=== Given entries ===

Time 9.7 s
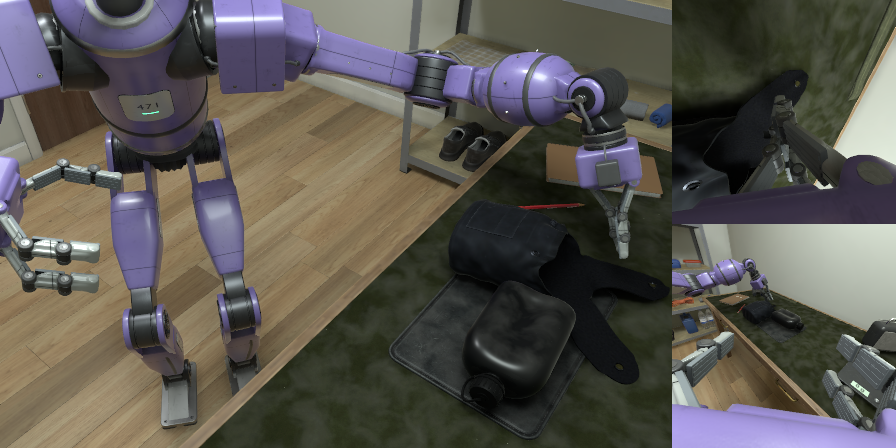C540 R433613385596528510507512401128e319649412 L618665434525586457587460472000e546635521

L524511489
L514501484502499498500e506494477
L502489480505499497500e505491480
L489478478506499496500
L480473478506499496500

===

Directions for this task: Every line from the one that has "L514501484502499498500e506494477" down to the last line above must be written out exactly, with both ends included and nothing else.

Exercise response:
L514501484502499498500e506494477
L502489480505499497500e505491480
L489478478506499496500
L480473478506499496500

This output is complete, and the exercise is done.